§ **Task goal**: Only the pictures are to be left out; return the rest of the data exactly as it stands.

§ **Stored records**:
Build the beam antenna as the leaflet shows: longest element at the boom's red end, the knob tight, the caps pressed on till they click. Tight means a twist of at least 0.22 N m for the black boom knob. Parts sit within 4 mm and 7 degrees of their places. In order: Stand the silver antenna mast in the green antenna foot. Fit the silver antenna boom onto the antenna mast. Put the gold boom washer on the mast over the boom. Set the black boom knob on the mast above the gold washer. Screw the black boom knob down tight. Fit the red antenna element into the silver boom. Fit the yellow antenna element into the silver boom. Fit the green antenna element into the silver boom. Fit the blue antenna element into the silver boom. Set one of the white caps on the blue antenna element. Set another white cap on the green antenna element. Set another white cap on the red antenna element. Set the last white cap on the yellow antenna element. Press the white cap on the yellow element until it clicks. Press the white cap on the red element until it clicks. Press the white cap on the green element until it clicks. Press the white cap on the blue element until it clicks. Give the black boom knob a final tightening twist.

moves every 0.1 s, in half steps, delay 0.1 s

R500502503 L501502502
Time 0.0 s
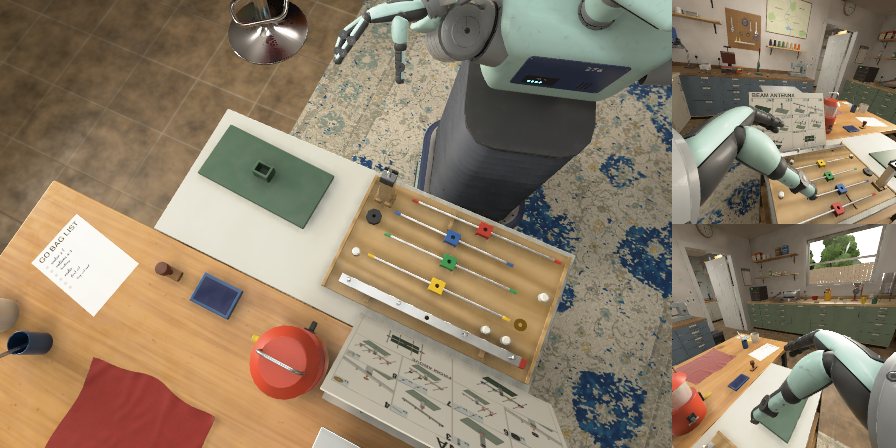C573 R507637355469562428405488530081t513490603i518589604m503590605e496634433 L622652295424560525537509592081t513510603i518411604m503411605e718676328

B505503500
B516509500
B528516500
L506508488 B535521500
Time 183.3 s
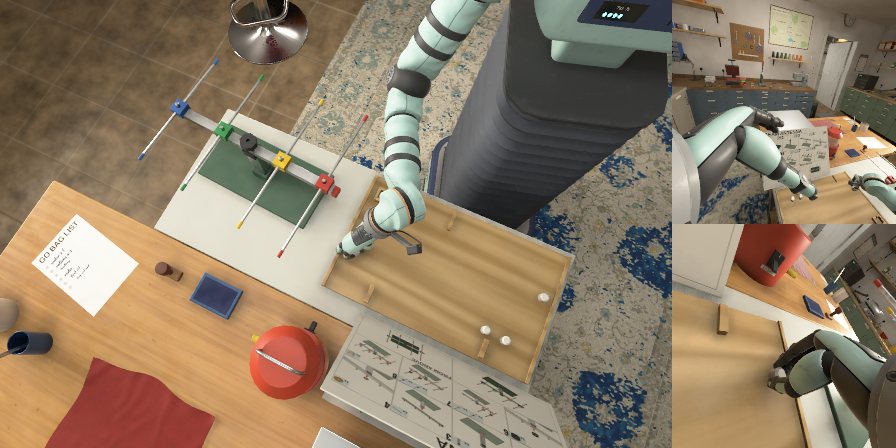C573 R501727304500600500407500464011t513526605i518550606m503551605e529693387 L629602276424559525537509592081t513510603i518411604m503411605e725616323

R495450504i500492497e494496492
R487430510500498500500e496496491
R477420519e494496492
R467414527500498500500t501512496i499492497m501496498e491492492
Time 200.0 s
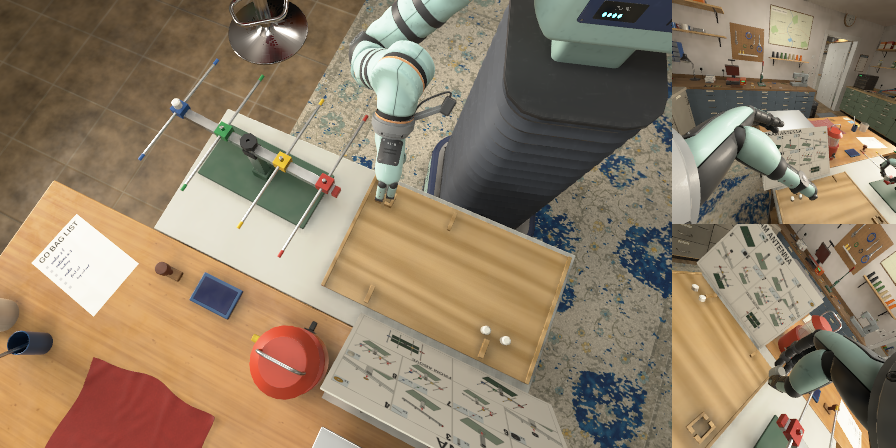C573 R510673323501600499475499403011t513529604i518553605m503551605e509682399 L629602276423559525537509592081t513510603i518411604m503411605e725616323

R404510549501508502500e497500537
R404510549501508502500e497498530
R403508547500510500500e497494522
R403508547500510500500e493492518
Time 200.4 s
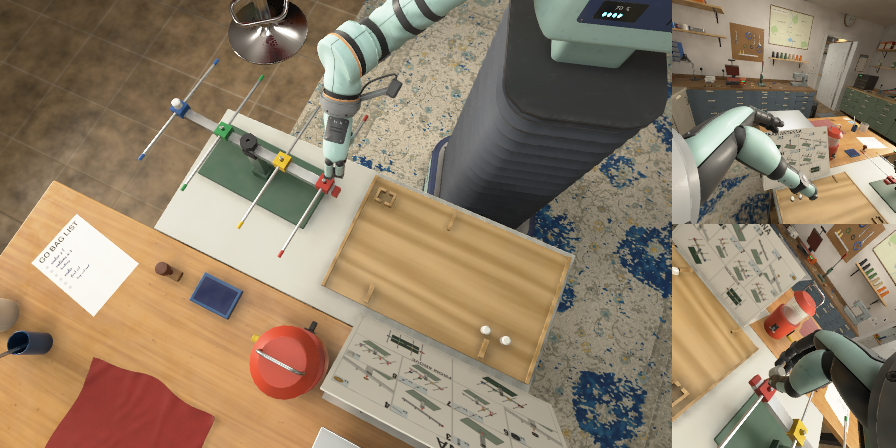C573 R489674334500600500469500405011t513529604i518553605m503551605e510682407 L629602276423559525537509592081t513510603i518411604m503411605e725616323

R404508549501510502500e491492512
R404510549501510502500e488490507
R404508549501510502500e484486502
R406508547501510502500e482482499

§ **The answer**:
Build the beam antenna as the leaflet shows: longest element at the boom's red end, the knob tight, the caps pressed on till they click. Tight means a twist of at least 0.22 N m for the black boom knob. Parts sit within 4 mm and 7 degrees of their places. In order: Stand the silver antenna mast in the green antenna foot. Fit the silver antenna boom onto the antenna mast. Put the gold boom washer on the mast over the boom. Set the black boom knob on the mast above the gold washer. Screw the black boom knob down tight. Fit the red antenna element into the silver boom. Fit the yellow antenna element into the silver boom. Fit the green antenna element into the silver boom. Fit the blue antenna element into the silver boom. Set one of the white caps on the blue antenna element. Set another white cap on the green antenna element. Set another white cap on the red antenna element. Set the last white cap on the yellow antenna element. Press the white cap on the yellow element until it clicks. Press the white cap on the red element until it clicks. Press the white cap on the green element until it clicks. Press the white cap on the blue element until it clicks. Give the black boom knob a final tightening twist.

moves every 0.1 s, in half steps, delay 0.1 s

R500502503 L501502502
Time 0.0 s
C573 R507637355469562428405488530081t513490603i518589604m503590605e496634433 L622652295424560525537509592081t513510603i518411604m503411605e718676328

B505503500
B516509500
B528516500
L506508488 B535521500
Time 183.3 s
C573 R501727304500600500407500464011t513526605i518550606m503551605e529693387 L629602276424559525537509592081t513510603i518411604m503411605e725616323

R495450504i500492497e494496492
R487430510500498500500e496496491
R477420519e494496492
R467414527500498500500t501512496i499492497m501496498e491492492
Time 200.0 s
C573 R510673323501600499475499403011t513529604i518553605m503551605e509682399 L629602276423559525537509592081t513510603i518411604m503411605e725616323

R404510549501508502500e497500537
R404510549501508502500e497498530
R403508547500510500500e497494522
R403508547500510500500e493492518
Time 200.4 s
C573 R489674334500600500469500405011t513529604i518553605m503551605e510682407 L629602276423559525537509592081t513510603i518411604m503411605e725616323

R404508549501510502500e491492512
R404510549501510502500e488490507
R404508549501510502500e484486502
R406508547501510502500e482482499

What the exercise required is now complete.